A natural question is why Meta Platforms, typically grouped with these companies as part of the Magnificent Seven, is not on the list. Meta has posted strong returns in recent years, but its contribution to the S&P 500’s 2026 gains has been smaller than the top five, partly because its weighting is lower and partly because its stock-price trajectory this year has been less uniformly upward. Tesla, the other member of the original seven, has seen even more volatility. The point is not that exactly five stocks matter; it is that a very small number of positions are doing most of the work inside what is marketed as a broad index.
The risks the filings flag but investors tend to skip
SEC filings are the gold standard for company-level financials, but they do not contain index-level attribution data. The precise share of S&P 500 gains driven by each stock comes from calculations by S&P Dow Jones Indices and financial-data firms like Bloomberg and FactSet, not from the companies themselves. Those figures shift with every trading session.
Forward guidance is where certainty drops sharply. All five companies have outlined aggressive capital-expenditure plans tied to AI infrastructure, but those projections are subject to revision. Supply-chain disruptions, a slowdown in enterprise AI adoption, or a shift in hyperscaler spending priorities could force any of them to scale back. Investors who treat capex guidance as a locked commitment are reading more certainty into the filings than the filings themselves support.
Regulatory risk deserves its own line item. Alphabet and Apple face ongoing antitrust cases in the U.S. and Europe. NVIDIA’s export controls for advanced chips to China remain a moving target, with new restrictions possible in any given quarter. Amazon and Microsoft both navigate complex regulatory landscapes around cloud computing, data privacy, and labor practices. None of these risks are priced with precision, and an escalation in any one of them could hit the affected stock, and by extension the index, harder than the market currently expects.
Then there is valuation. These five companies trade at price-to-earnings multiples well above the S&P 500 average, reflecting expectations of sustained double-digit earnings growth. If that growth disappoints, even modestly, the multiple compression could be swift. During the dot-com unwind, stocks that had driven the index higher for years gave back those gains in months once the growth narrative cracked. History does not repeat on a schedule, but the structural setup rhymes.

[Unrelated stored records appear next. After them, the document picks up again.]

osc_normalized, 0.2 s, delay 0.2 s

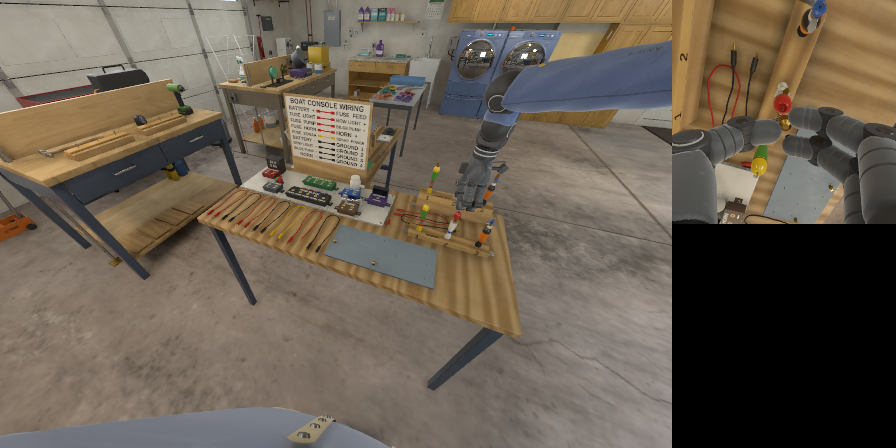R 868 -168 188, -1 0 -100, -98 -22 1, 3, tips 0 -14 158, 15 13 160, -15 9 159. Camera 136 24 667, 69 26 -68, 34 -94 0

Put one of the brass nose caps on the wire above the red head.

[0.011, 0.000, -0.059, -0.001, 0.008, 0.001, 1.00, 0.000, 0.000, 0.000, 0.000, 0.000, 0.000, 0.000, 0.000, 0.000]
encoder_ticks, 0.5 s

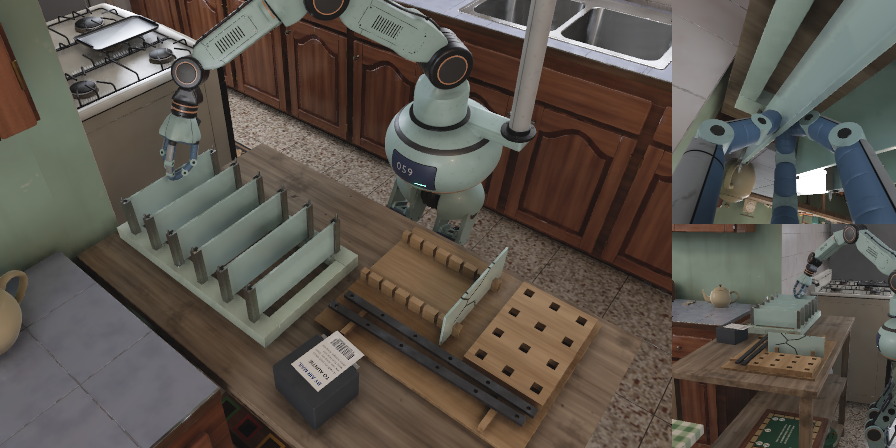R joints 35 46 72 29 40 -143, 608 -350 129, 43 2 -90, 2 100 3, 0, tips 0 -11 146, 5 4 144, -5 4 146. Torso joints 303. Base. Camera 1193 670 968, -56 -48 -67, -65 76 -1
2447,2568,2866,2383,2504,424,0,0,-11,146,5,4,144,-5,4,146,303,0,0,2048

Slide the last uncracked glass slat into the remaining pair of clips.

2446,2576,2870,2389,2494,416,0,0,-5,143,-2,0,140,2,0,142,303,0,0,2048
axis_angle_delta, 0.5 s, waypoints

How to check your own exposure and rebalance if needed
Start by looking. Vanguard, BlackRock (iShares), Fidelity, and State Street (SPDR) all publish their S&P 500 fund holdings online with only a short delay. Pull up the top-10 holdings page and add up the weight of the five largest positions. If that number is near or above 27%, you are running a portfolio that is far more concentrated than the “500 stocks” label implies.

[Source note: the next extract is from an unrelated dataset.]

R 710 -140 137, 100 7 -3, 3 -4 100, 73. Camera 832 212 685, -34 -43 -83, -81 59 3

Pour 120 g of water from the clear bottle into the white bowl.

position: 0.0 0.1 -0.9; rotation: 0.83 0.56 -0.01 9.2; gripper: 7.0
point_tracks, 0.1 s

Investors who are uncomfortable with that level of exposure have several practical options. Equal-weight S&P 500 funds, such as the Invesco S&P 500 Equal Weight ETF (RSP), spread capital evenly across all constituents, reducing the dominance of any single name. Allocating a portion of a portfolio to international equities, small-cap funds, or bonds can dilute the tech tilt further. Some investors choose sector-specific funds to deliberately overweight or underweight industries based on their own risk tolerance.
None of these moves require abandoning index investing. They just require understanding what a market-cap-weighted index actually is: a bet that the biggest companies will keep getting bigger. For much of the past three years, that bet has paid off. But the same mechanical forces that amplify gains on the way up will amplify losses if sentiment shifts. Owning an index fund is still one of the simplest, lowest-cost ways to invest. Just know what you own.